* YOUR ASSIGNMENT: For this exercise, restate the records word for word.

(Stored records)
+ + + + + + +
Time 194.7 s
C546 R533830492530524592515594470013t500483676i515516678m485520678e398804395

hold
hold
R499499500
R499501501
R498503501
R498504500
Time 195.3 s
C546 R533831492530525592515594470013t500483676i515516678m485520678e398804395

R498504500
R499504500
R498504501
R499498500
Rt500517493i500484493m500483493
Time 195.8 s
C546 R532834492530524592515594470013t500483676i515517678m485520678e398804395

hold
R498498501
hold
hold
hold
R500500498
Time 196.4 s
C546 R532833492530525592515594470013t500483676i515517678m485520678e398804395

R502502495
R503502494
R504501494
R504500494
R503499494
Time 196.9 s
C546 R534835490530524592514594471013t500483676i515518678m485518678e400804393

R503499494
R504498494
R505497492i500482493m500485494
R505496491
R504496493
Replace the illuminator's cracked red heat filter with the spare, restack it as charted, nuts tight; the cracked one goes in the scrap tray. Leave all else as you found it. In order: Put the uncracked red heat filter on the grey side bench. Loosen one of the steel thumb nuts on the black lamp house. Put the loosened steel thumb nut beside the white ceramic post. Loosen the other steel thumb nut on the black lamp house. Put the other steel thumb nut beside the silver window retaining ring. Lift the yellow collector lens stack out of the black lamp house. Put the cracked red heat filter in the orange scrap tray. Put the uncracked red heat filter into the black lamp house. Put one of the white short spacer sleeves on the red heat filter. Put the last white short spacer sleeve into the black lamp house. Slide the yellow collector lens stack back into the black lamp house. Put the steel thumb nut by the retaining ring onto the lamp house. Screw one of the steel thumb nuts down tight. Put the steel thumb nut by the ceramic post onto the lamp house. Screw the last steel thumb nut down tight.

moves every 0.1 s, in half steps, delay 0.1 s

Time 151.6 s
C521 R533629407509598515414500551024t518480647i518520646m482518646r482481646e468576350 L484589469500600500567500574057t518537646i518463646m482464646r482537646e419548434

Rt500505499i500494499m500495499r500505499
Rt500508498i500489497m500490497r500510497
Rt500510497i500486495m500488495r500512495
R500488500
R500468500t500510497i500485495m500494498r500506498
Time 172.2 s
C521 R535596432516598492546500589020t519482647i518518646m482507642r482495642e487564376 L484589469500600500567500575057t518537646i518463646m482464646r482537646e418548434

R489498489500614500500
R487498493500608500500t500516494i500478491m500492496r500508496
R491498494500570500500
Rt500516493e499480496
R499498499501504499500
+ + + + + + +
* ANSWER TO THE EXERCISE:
Time 194.7 s
C546 R533830492530524592515594470013t500483676i515516678m485520678e398804395

hold
hold
R499499500
R499501501
R498503501
R498504500
Time 195.3 s
C546 R533831492530525592515594470013t500483676i515516678m485520678e398804395

R498504500
R499504500
R498504501
R499498500
Rt500517493i500484493m500483493
Time 195.8 s
C546 R532834492530524592515594470013t500483676i515517678m485520678e398804395

hold
R498498501
hold
hold
hold
R500500498
Time 196.4 s
C546 R532833492530525592515594470013t500483676i515517678m485520678e398804395

R502502495
R503502494
R504501494
R504500494
R503499494
Time 196.9 s
C546 R534835490530524592514594471013t500483676i515518678m485518678e400804393

R503499494
R504498494
R505497492i500482493m500485494
R505496491
R504496493
Replace the illuminator's cracked red heat filter with the spare, restack it as charted, nuts tight; the cracked one goes in the scrap tray. Leave all else as you found it. In order: Put the uncracked red heat filter on the grey side bench. Loosen one of the steel thumb nuts on the black lamp house. Put the loosened steel thumb nut beside the white ceramic post. Loosen the other steel thumb nut on the black lamp house. Put the other steel thumb nut beside the silver window retaining ring. Lift the yellow collector lens stack out of the black lamp house. Put the cracked red heat filter in the orange scrap tray. Put the uncracked red heat filter into the black lamp house. Put one of the white short spacer sleeves on the red heat filter. Put the last white short spacer sleeve into the black lamp house. Slide the yellow collector lens stack back into the black lamp house. Put the steel thumb nut by the retaining ring onto the lamp house. Screw one of the steel thumb nuts down tight. Put the steel thumb nut by the ceramic post onto the lamp house. Screw the last steel thumb nut down tight.

moves every 0.1 s, in half steps, delay 0.1 s

Time 151.6 s
C521 R533629407509598515414500551024t518480647i518520646m482518646r482481646e468576350 L484589469500600500567500574057t518537646i518463646m482464646r482537646e419548434

Rt500505499i500494499m500495499r500505499
Rt500508498i500489497m500490497r500510497
Rt500510497i500486495m500488495r500512495
R500488500
R500468500t500510497i500485495m500494498r500506498
Time 172.2 s
C521 R535596432516598492546500589020t519482647i518518646m482507642r482495642e487564376 L484589469500600500567500575057t518537646i518463646m482464646r482537646e418548434

R489498489500614500500
R487498493500608500500t500516494i500478491m500492496r500508496
R491498494500570500500
Rt500516493e499480496
R499498499501504499500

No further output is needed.